Nurses practice on the frontlines of patient’s care. Whether it be administering IV fluids or simply listening to a patient, nurses are the eyes, ear, and voice of healthcare. Most people underestimate the multi-faceted role that nurses play. Not only do they have to understand complicated conditions and their implications, but they also need to have empathy and interpersonal skills. Nurses are with patients for the long haul. The flexibility of their profession allows them to transfer to different departments or work across several units. Typically, they work better schedules than doctors and don’t need to take home charts and paperwork. A nursing degree also allows one to enter the workforce quicker.6

Career Path

Take a look at this infographic to view an overview of the nursing career pathways.

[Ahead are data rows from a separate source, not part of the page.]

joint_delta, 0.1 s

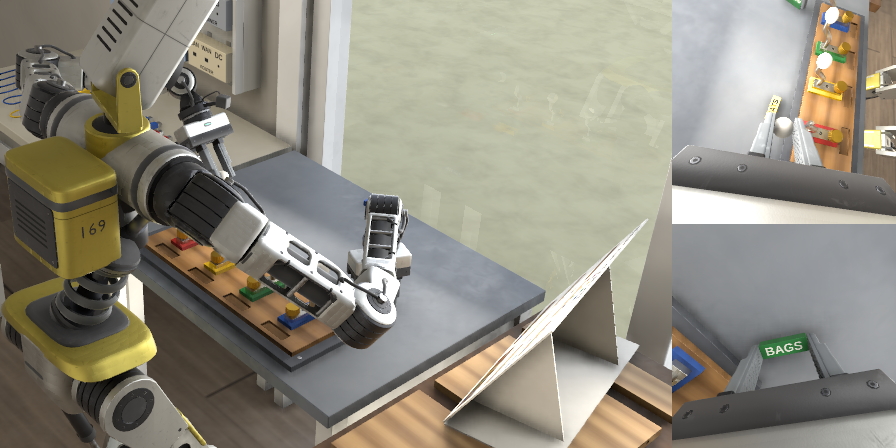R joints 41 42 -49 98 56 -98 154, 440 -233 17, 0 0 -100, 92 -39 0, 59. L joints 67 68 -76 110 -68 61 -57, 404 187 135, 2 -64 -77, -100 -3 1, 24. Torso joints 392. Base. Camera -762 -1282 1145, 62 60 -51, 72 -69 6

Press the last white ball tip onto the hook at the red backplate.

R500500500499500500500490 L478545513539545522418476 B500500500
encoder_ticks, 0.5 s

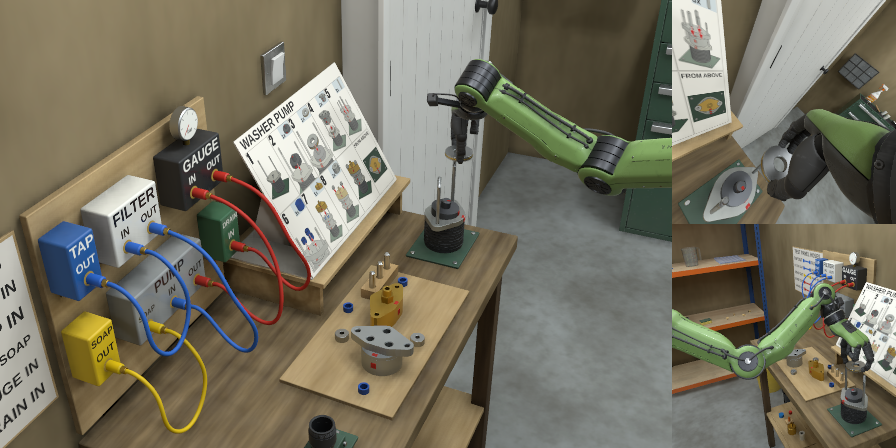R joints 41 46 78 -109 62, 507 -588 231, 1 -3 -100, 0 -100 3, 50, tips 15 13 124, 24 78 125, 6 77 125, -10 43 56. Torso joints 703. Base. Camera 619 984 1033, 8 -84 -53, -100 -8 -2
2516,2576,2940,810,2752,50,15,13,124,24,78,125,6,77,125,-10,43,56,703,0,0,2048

Having already obtained a bachelor’s degree (in a field other than nursing), some may look at an accelerated nursing program. These programs build on previous learning experiences and provide individuals with undergraduate degrees in other disciplines to transition into nursing. 

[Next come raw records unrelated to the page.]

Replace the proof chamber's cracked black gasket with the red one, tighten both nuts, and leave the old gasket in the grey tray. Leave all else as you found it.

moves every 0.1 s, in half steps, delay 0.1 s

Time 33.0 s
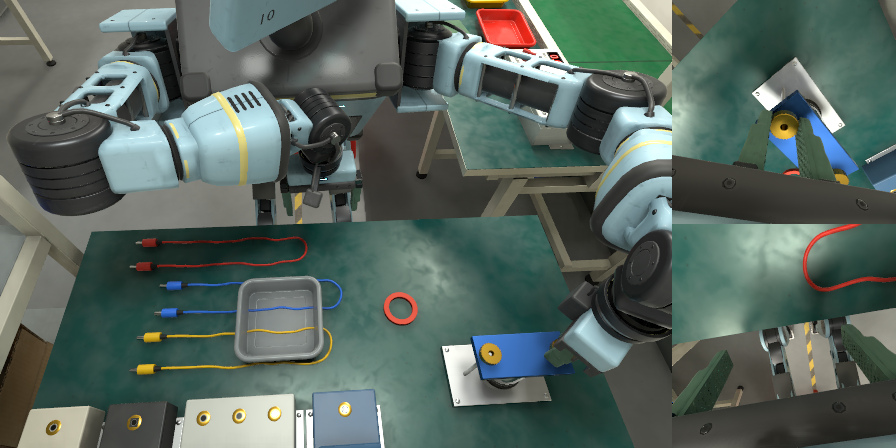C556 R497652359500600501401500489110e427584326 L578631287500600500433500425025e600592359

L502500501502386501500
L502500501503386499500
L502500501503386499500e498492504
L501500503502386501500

Fast-track entry level baccalaureate programs typically take around eleven to eighteen months to complete including prerequisites. Instruction can be intense as participants receive the same number of clinical hours, and admission often requires a minimum GPA of 3.0. Accelerated programs also often group classes together in quarters or sections rather than traditional semesters. With the completion of one of these programs, graduates should be prepared to pass the NCLEX-RN and to enter the field as RNs.7

Fast track entry-level master’s degree programs typically take around three years to complete. Because of this, they also cost more (sometimes twice as much as a BSN degree). It is possible to move directly from an accelerated MSN program to a doctorate or advanced nursing specialty degree. MSN nurses have even more flexibility when it comes to choosing their role. While RNs are more limited to working in direct patient care, MSN prepared nurses can choose managerial or leadership positions.7

The program directory from the American Association of Colleges of Nursing can be found here

Benefits of accelerated nursing program:

  • Flexibility
  • Accelerated time frame
  • Focus on essential courses
  • Stronger clinical skills
  • Increased maturity
  • Increased marketability

Financing Your Degree

The cost is completely dependent on which track that the student decides to take. For example, accelerated programs can range widely in cost, anywhere from $30,000 to $120,000. It is important to keep in mind that you most likely will not be able to work while in an accelerated program because of how rigorous the curriculum is. Many schools also offer both merit based and need-based scholarships. 


Some programs utilize the NursingCAS, which is the Centralized Application Service for Nursing. Most programs require GRE scores and undergraduate transcripts. Some programs do require prerequisites which are usually Human Anatomy and Physiology, Microbiology, Statistics, and Human Growth and Development.4 However, it is very important to evaluate the individual programs and tracks that you are considering applying to.